Earp: The region above 10 seconds on a wire’s thermal damage curve is called the "emergency overload" region. Wires can carry much more than their rated current for a short period of time because the temperature of the wire will not stabilize for an hour or more. However, it is possible to damage the wire if the overload persists for a long period of time.

Question: Please define an LVPCB and differences with electronic-trip circuit breakers not considered to be LVPCBs.

Yoon: Low-voltage power circuit breakers (LVPCBs) that meet the ANSI C37 standard have two distinguishing characteristics that are pertinent to this question: they are constructed to withstand fault current for a greater amount of time than a standard UL 489 circuit breaker (30 cycles versus 3 cycles), and they have the ability to delay or defeat the instantaneous trip function of the circuit breaker. While you can find UL 489 circuit breakers that are similar in general appearance and have a two-step stored energy trip mechanism (i.e., insulated case circuit breakers, or ICCBs), they still are required by UL 489 to have an instantaneous trip function. UL 489 circuit breakers are designed to trip with no intentional delay and as such do not have to be designed to withstand rated fault current for an extended period of time.

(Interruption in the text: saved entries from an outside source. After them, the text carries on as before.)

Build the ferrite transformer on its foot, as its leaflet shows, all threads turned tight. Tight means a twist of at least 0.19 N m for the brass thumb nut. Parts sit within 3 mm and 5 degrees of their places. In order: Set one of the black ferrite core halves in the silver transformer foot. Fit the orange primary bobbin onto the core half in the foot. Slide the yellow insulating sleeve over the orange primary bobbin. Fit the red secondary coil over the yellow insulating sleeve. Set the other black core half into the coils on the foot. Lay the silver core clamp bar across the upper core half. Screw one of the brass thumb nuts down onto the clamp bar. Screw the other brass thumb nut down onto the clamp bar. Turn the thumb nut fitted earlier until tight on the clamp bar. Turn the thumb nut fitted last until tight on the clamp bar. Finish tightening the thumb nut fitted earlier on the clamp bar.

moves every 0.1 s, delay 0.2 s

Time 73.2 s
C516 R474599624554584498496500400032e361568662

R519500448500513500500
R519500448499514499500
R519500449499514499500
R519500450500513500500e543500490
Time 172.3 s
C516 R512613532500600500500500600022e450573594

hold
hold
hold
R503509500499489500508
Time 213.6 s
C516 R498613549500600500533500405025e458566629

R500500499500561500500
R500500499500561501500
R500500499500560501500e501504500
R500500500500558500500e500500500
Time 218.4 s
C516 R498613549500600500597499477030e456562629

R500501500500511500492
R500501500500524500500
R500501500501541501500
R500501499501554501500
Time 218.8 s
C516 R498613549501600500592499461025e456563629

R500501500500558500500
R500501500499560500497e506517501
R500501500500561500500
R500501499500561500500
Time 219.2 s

Comment: I understand you’re just showing the theory, but the transformer inrush point and damage curves were likely not manufacturer-specific and were ANSI/IEEE-typical. Using actual manufacturer data, you would likely note a standard thermal-magnetic circuit breaker would adequately protect the transformer. Attendees should not get the impression an electronic circuit breaker is required to protect all transformers, particularly small dry-type. Good presentation of the theory though.

Earp: Thank you for your comment. There are indeed some thermal magnetic breakers and fuses that adequately protect some transformers. A solid-state trip is not necessarily required.

Question: How does an electronic breaker differ from a thermal magnetic breaker or a fuse in terms of TCC tolerances?

Yoon: While circuit breakers with electronic trip units typically have tighter TCC tolerances than a standard thermal-mag breaker, it depends on what portion of the time-current curve is being evaluated. Most generic thermal-mag circuit breakers have reasonable ±10% tolerances in the overload/long time portion of the TCC. However, in the short time portion of the TCC, the area of uncertainty in the curve gets bigger as the mag portion of the breaker takes over.

For fuses, the minimum and maximum melt times usually are very consistent from the long-time to short-time portions of the TCC.

Of course, these are generic blanket statements. Your mileage may vary and you should get TCC data from the manufacturer for any particular overcurrent protection device to make a proper evaluation.

Question: What part of NEC Article 695.3 requires selective coordination?

Earp: Article 695 (fire pumps) requires selective coordination on multibuilding, campus-style complexes where the fire pump is connected to one or more feeder sources with more than one overcurrent device in series.

Question: Please provide examples of how to use fuse product sheets to determine fault current limiting.

Yoon: In addition to the TCC, you will also find "current limitation curves" on most manufacturers’ fuse data sheets. The method used with these current limitation curves is called "up, over, and down." You should be able to find detailed information on this technique in the FAQs on the manufacturer’s website.